Intro to the Work Flow
In general, operating in academia means projects will be geared towards eventual publication. Our goal is not just to share results, however, but to help people understand the analyses we did. All publications from our group will therefore include some way of accessing the associated data and scripts. However, this still gets us only partway towards our goal of replicable and understandable analyses. Project materials need to be well organized and thoroughly documented (not just “accessible”) in order for other people to follow what was done. This will also help other lab members, if at some point someone wants to follow up on your project, expand the scope of data you collected, or apply similar analyses to their data sets. This goal of making your work accessible, replicable, and understandable shapes the workflow I will ask you to use.
Project Folders
This workflow is organized around a “project folder” - a collection of all materials (background information, data, scripts, outputs, etc.) used for a project, contained within a single directory. This concept is described in these slides and here. I’ve set up a template project folder that we’ll generally use to get your work started. A map of this project folder is included below to give you some idea of the framework the workflow described on this page works within. How the project folder functions during Project Development is expanded in that section.
As you can probably already tell, the workflow also relies on Git and GitHub to version control your work, to collaborate and review code, and to share data and results. Project folders and GitHub integrate nicely, and we’ll use a specific workflow while developing projects and writing code based on “GitHub flow”.
Initial Setup
This workflow tends to “just work” once everything is set up and you get familiar with it. However, there’s a fair amount of stuff to work out before you get to that point. Luckily, these are generally one-time investments (per machine, that is).
If you don’t already have a GitHub account, set one up. Once that’s done, let Matt know and he’ll add you to the GitHub organization as a member.
Install R and RStudio if you haven’t already.
Make sure you have git installed on your local machine by this point. There are some helpful instructions here if needed.
Make sure you’ve got the connections between Git, GitHub, and RStudio worked out. When you first set things up, you’ll need to give RStudio ‘permission’ to integrate with your GitHub. There are two steps here:
- Go to https://github.com/settings/tokens and hit “Generate token”. You can choose the scope of access you want to grant. For our purposes, you should be fine so long as “repo”, “user”, and “workflow” are selected. Copy the token when it’s generated. You could also leave this window open until you’ve finished the set up, just to be safe. Head back to RStudio, and install the ‘gitcreds’ package using
install.packages("gitcreds")
. Once installed, call gitcreds::gitcreds_set(). When you run this function, it will prompt you to enter your token.
- Go to https://github.com/settings/tokens and hit “Generate token”. You can choose the scope of access you want to grant. For our purposes, you should be fine so long as “repo”, “user”, and “workflow” are selected. Copy the token when it’s generated. You could also leave this window open until you’ve finished the set up, just to be safe. Head back to RStudio, and install the ‘gitcreds’ package using
Once you’ve granted RStudio access to your GitHub, you should make sure that your local version of Git has your account information. Open your command line (either via terminal or through the terminal window in RStudio). Input the following two lines of code, replacing the account info as needed
- git config –global user.name “your_GitHub_account_name”
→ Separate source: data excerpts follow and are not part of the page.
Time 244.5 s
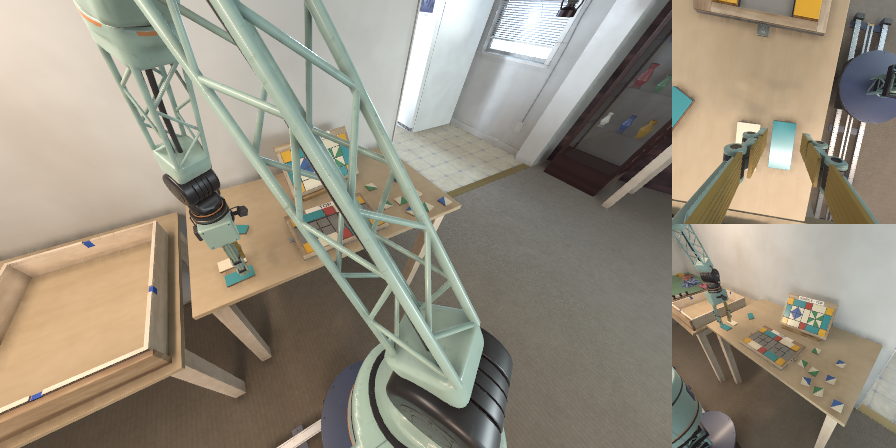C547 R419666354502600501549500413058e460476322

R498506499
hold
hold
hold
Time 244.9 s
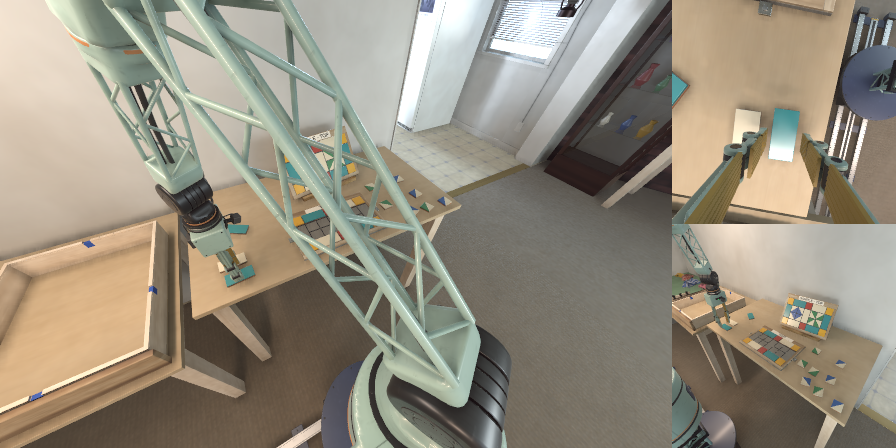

- git config –global user.email “your.email@something.com”
See here for a much more detailed walk-through of other approaches if you’re interested. We will generally use HTTPS when working with GitHub in RStudio, so this additional information is not needed for our workflow.
It’s a good idea to have a basic familiarity with the terminology of Git and GitHub before you really dive in. For example, you should know what “pull”, “commit”, “push”, and “branch” mean in the context of a GitHub repo. See:
Here for the GitHub documentation, including separate pages for commits, pulling, and pushing. Note that while these pages assume you’ll be working with Git in the command line, rather than RStudio, the general descriptions still apply.
Here for a very in-depth written intro.
Here for a quick video introduction (starts at ~1:20 where the description of Git starts).
Here for a nice visual representation of some of the basic Git/GitHub actions.
Here for a walk-through of a fairly similar Git/GitHub/RStudio workflow. There’s some differences (or things you won’t have to worry about because I will take care of it for you when we set your project up), but the sections on ‘Creating an RStudio project from version control’ and ‘Working with Git from within RStudio’ are definitely relevant.
General Note
In addition to the data and code you work on, you can make valuable contributions to the development of the lab as a whole by writing up the “invisible” work that you did - what did it take to get to a point where you could begin to engage with the project work flow? Did you find any useful resources that helped you? Are there aspects that were confusing or poorly explained to you? Were there obstacles that could be removed? After working with these systems for a while, it’s difficult to accurately remember what it’s really like to be faced with these challenges for the first time - your insights here can help design as smooth an on-boarding experience as possible!
- See here for the initial inspiration for this.